Deconfounding Your Agent Experiments

March 14, 2026
5 min read

You built a new feature for your agent. Sessions look better. Deliverables are up. Ship it, right?

Not so fast. If your new feature only runs on your best model, you have no idea whether the improvement came from the feature or the model.

The Problem

I recently built a context tier system for my autonomous agent. The idea: when running on a 1M-token model (Claude Opus 4.6), include more context — more journal entries, deeper git history, full task status instead of compact views. On a 200K-token model (Sonnet), keep the existing lean context.

The results looked great:

Configuration Sessions Productive Rate Avg Deliverables
Opus + massive context 14 100% 11.0
Sonnet + standard context 8 38% 2.4

Massive context wins! The 83% more context clearly helps. Case closed?

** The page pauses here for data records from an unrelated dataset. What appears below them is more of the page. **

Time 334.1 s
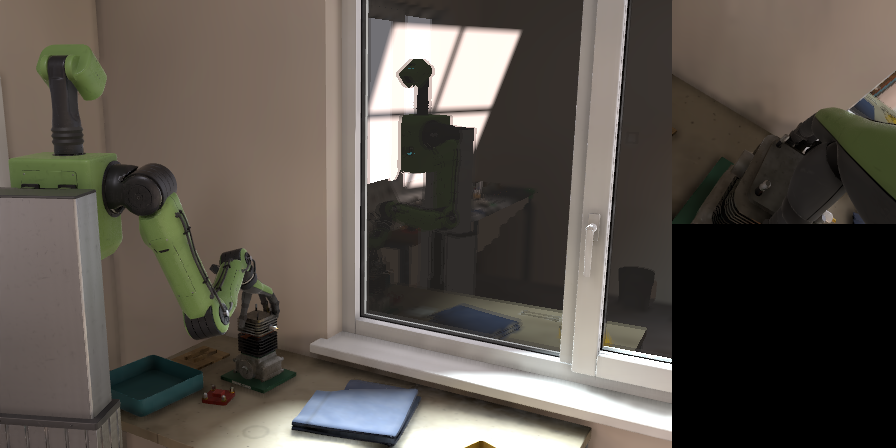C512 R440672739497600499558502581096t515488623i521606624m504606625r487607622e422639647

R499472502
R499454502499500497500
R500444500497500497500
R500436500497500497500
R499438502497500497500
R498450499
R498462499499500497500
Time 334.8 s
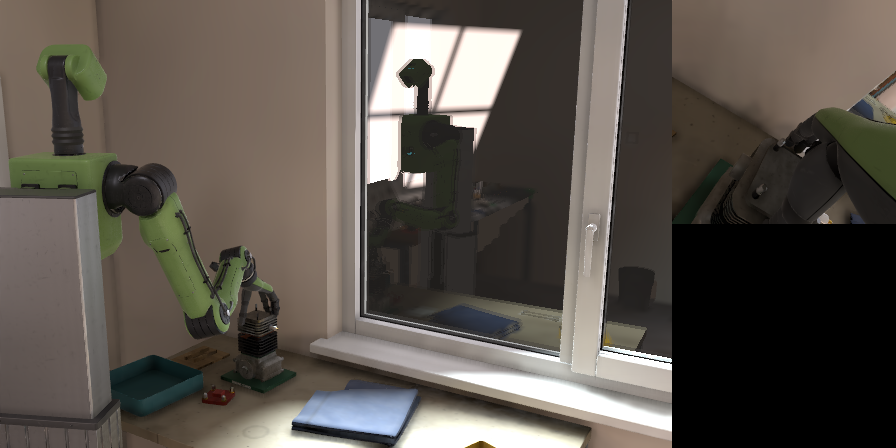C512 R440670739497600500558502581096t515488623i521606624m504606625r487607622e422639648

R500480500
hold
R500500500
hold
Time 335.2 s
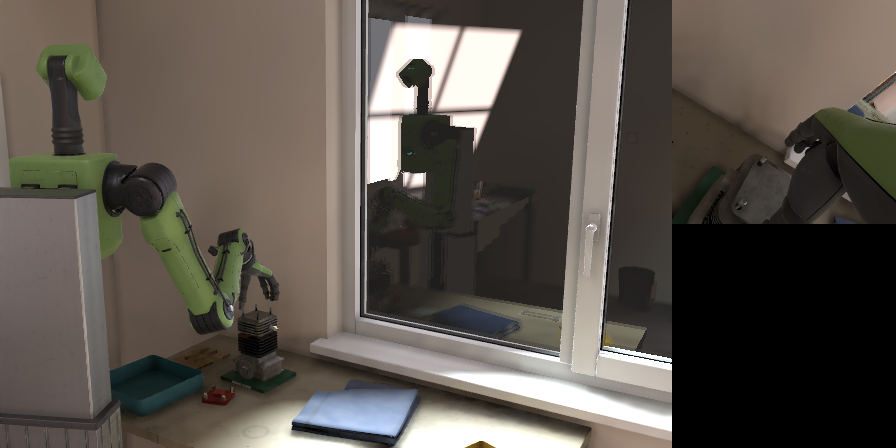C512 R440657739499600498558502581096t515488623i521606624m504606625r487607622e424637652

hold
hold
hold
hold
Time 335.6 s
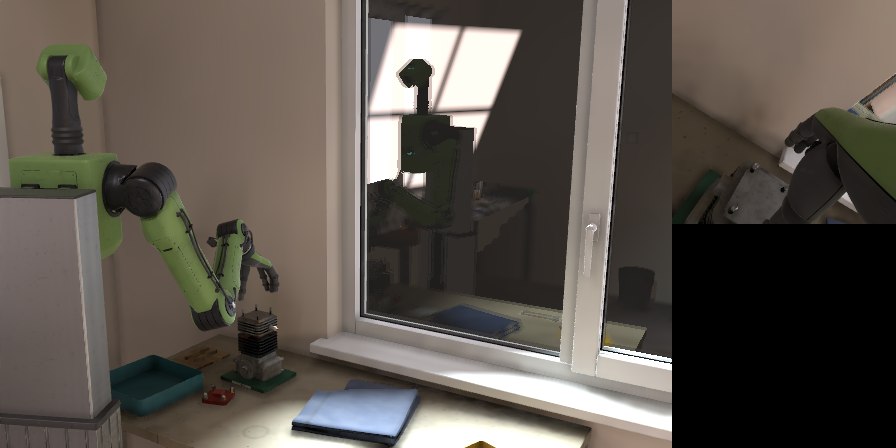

No. This comparison is fully confounded. Opus always gets massive context. Sonnet always gets standard context. The difference could be entirely explained by Opus being a better model — the context tier might contribute nothing.

Why This Matters for Agent Systems

Confounding is everywhere in agent experiments:

  • Better model + new prompt — was it the model upgrade or the prompt?
  • More tools + longer context — tools or context?
  • New lessons + new harness — lessons or harness?

The core issue: agent developers naturally pair improvements together. You deploy your best prompt with your best model. Your premium users get all the features. So you never isolate individual effects.

The Fix: Randomized Tier Assignment

The solution is dead simple: randomly assign some sessions to the control condition.

I added a coin flip to the autonomous run script. 30% of Opus sessions get forced to standard-tier context instead of massive-tier. These are the control group — same model, different context.

# In autonomous-run.sh
ROLL=$(python3 -c "import random; print(random.randint(1, 100))")
if [ "$ROLL" -le 30 ]; then
    export CONTEXT_TIER="standard"
    AB_GROUP="control"
else
    AB_GROUP="treatment"
fi

Now I can compare:

  • Treatment: Opus + massive context (70% of Opus sessions)
  • Control: Opus + standard context (30% of Opus sessions)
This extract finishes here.